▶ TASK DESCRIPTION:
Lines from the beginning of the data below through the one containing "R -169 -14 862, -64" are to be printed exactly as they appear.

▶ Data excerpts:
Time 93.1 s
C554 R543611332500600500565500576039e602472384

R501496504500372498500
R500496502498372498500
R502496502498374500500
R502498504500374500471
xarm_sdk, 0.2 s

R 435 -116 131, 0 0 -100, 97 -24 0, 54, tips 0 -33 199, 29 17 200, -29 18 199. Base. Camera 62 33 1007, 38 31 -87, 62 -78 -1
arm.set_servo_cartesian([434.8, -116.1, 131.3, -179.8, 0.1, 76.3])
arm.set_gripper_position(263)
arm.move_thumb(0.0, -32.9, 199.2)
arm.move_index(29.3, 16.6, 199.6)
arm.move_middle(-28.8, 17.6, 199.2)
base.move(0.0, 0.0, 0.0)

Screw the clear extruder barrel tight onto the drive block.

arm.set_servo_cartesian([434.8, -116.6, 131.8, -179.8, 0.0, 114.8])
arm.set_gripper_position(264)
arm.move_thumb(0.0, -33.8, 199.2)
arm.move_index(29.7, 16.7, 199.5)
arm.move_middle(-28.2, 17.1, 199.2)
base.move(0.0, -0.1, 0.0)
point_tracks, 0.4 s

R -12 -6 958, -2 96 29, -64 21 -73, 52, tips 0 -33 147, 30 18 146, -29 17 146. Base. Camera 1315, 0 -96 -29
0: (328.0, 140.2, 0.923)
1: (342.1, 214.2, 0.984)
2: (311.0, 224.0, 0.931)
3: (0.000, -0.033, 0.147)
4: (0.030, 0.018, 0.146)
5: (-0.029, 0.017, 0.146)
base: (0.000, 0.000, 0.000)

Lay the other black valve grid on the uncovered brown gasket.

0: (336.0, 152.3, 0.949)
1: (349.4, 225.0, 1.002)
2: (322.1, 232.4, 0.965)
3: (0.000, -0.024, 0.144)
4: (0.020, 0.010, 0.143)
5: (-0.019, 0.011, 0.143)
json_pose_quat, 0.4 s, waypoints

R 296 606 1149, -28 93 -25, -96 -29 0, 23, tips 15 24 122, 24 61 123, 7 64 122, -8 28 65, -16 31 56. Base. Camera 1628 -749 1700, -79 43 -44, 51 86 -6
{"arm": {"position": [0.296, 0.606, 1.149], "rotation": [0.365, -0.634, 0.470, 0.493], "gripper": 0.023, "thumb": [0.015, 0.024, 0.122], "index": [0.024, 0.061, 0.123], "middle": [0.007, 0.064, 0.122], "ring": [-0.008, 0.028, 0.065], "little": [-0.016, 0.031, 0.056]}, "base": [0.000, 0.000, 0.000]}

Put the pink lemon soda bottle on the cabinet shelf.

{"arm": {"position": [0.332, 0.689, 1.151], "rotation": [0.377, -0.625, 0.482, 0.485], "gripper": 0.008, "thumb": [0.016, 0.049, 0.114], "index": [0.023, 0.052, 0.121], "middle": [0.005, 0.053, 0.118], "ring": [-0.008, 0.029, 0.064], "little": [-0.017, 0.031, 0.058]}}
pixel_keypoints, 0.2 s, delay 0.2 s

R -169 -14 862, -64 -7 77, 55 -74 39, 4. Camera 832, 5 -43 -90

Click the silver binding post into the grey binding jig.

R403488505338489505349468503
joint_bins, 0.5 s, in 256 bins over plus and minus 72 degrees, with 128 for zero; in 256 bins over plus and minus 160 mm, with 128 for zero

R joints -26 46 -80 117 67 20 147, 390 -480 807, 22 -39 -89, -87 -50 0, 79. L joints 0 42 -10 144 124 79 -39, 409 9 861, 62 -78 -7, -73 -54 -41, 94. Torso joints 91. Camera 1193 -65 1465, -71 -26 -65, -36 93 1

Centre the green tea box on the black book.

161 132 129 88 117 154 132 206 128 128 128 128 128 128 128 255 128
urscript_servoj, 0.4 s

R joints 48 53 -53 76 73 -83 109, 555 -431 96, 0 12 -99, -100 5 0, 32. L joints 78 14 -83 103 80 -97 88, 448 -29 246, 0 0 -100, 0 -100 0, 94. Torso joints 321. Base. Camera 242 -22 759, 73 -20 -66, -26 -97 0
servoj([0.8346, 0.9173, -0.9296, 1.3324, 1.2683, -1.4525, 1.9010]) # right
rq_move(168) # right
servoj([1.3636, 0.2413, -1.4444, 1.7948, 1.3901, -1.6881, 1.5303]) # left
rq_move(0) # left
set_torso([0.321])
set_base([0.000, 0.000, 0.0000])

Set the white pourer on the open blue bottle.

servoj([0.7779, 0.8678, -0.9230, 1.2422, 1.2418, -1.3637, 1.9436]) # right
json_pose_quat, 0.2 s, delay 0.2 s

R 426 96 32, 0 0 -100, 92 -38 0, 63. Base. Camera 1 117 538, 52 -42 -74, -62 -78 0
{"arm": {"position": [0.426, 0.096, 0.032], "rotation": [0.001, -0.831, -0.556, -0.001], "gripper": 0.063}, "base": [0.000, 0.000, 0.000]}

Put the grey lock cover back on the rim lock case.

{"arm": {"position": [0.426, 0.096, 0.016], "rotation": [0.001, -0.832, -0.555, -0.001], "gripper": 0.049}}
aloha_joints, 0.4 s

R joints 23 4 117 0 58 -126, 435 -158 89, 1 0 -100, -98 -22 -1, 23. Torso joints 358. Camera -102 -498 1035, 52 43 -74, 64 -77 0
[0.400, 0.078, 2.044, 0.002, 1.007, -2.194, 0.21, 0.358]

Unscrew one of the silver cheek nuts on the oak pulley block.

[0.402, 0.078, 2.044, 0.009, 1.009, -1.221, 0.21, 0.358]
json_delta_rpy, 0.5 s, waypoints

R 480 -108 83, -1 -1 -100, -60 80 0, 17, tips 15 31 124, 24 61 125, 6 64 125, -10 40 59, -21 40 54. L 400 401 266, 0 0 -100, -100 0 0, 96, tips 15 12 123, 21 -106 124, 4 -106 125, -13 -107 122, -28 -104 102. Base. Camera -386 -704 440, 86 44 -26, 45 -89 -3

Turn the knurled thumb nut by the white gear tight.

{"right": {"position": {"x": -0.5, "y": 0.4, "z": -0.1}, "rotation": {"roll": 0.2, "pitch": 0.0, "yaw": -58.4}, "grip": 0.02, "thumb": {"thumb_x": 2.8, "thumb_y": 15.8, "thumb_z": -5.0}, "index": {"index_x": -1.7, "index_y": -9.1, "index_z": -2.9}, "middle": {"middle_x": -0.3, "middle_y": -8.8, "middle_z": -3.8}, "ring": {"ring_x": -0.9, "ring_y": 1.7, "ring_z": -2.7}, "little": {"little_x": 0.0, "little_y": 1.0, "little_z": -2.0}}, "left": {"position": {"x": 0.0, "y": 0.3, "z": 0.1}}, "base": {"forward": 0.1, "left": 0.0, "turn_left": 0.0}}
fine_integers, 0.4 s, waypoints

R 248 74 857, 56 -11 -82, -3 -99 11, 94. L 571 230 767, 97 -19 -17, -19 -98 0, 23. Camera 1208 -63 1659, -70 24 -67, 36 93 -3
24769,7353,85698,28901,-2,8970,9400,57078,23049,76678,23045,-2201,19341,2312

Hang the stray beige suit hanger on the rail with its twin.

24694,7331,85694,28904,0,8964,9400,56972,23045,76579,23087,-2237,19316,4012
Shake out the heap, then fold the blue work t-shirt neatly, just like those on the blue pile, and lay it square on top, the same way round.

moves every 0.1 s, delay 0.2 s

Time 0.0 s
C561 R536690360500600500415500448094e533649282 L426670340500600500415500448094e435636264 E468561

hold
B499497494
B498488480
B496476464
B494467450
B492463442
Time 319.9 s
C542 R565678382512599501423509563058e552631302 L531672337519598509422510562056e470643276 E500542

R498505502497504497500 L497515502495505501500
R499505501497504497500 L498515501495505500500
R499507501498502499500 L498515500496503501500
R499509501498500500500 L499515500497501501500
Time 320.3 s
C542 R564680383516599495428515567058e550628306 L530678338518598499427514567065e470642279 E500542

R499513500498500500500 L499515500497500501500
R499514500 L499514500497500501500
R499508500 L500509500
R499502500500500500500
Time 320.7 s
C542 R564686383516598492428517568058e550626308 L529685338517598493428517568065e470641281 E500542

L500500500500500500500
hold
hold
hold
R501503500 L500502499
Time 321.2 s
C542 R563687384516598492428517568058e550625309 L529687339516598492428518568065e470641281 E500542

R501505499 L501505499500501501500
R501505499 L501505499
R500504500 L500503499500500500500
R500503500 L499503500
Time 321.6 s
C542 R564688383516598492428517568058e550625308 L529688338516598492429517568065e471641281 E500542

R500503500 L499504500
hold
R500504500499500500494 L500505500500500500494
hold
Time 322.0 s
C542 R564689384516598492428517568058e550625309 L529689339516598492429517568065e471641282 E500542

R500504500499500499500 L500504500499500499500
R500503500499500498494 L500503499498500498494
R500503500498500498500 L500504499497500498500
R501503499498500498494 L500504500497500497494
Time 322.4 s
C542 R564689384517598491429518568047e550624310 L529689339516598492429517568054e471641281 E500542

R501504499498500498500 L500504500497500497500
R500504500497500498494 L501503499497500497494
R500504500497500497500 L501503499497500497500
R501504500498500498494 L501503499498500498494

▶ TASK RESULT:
Time 93.1 s
C554 R543611332500600500565500576039e602472384

R501496504500372498500
R500496502498372498500
R502496502498374500500
R502498504500374500471
xarm_sdk, 0.2 s

R 435 -116 131, 0 0 -100, 97 -24 0, 54, tips 0 -33 199, 29 17 200, -29 18 199. Base. Camera 62 33 1007, 38 31 -87, 62 -78 -1
arm.set_servo_cartesian([434.8, -116.1, 131.3, -179.8, 0.1, 76.3])
arm.set_gripper_position(263)
arm.move_thumb(0.0, -32.9, 199.2)
arm.move_index(29.3, 16.6, 199.6)
arm.move_middle(-28.8, 17.6, 199.2)
base.move(0.0, 0.0, 0.0)

Screw the clear extruder barrel tight onto the drive block.

arm.set_servo_cartesian([434.8, -116.6, 131.8, -179.8, 0.0, 114.8])
arm.set_gripper_position(264)
arm.move_thumb(0.0, -33.8, 199.2)
arm.move_index(29.7, 16.7, 199.5)
arm.move_middle(-28.2, 17.1, 199.2)
base.move(0.0, -0.1, 0.0)
point_tracks, 0.4 s

R -12 -6 958, -2 96 29, -64 21 -73, 52, tips 0 -33 147, 30 18 146, -29 17 146. Base. Camera 1315, 0 -96 -29
0: (328.0, 140.2, 0.923)
1: (342.1, 214.2, 0.984)
2: (311.0, 224.0, 0.931)
3: (0.000, -0.033, 0.147)
4: (0.030, 0.018, 0.146)
5: (-0.029, 0.017, 0.146)
base: (0.000, 0.000, 0.000)

Lay the other black valve grid on the uncovered brown gasket.

0: (336.0, 152.3, 0.949)
1: (349.4, 225.0, 1.002)
2: (322.1, 232.4, 0.965)
3: (0.000, -0.024, 0.144)
4: (0.020, 0.010, 0.143)
5: (-0.019, 0.011, 0.143)
json_pose_quat, 0.4 s, waypoints

R 296 606 1149, -28 93 -25, -96 -29 0, 23, tips 15 24 122, 24 61 123, 7 64 122, -8 28 65, -16 31 56. Base. Camera 1628 -749 1700, -79 43 -44, 51 86 -6
{"arm": {"position": [0.296, 0.606, 1.149], "rotation": [0.365, -0.634, 0.470, 0.493], "gripper": 0.023, "thumb": [0.015, 0.024, 0.122], "index": [0.024, 0.061, 0.123], "middle": [0.007, 0.064, 0.122], "ring": [-0.008, 0.028, 0.065], "little": [-0.016, 0.031, 0.056]}, "base": [0.000, 0.000, 0.000]}

Put the pink lemon soda bottle on the cabinet shelf.

{"arm": {"position": [0.332, 0.689, 1.151], "rotation": [0.377, -0.625, 0.482, 0.485], "gripper": 0.008, "thumb": [0.016, 0.049, 0.114], "index": [0.023, 0.052, 0.121], "middle": [0.005, 0.053, 0.118], "ring": [-0.008, 0.029, 0.064], "little": [-0.017, 0.031, 0.058]}}
pixel_keypoints, 0.2 s, delay 0.2 s

R -169 -14 862, -64 -7 77, 55 -74 39, 4. Camera 832, 5 -43 -90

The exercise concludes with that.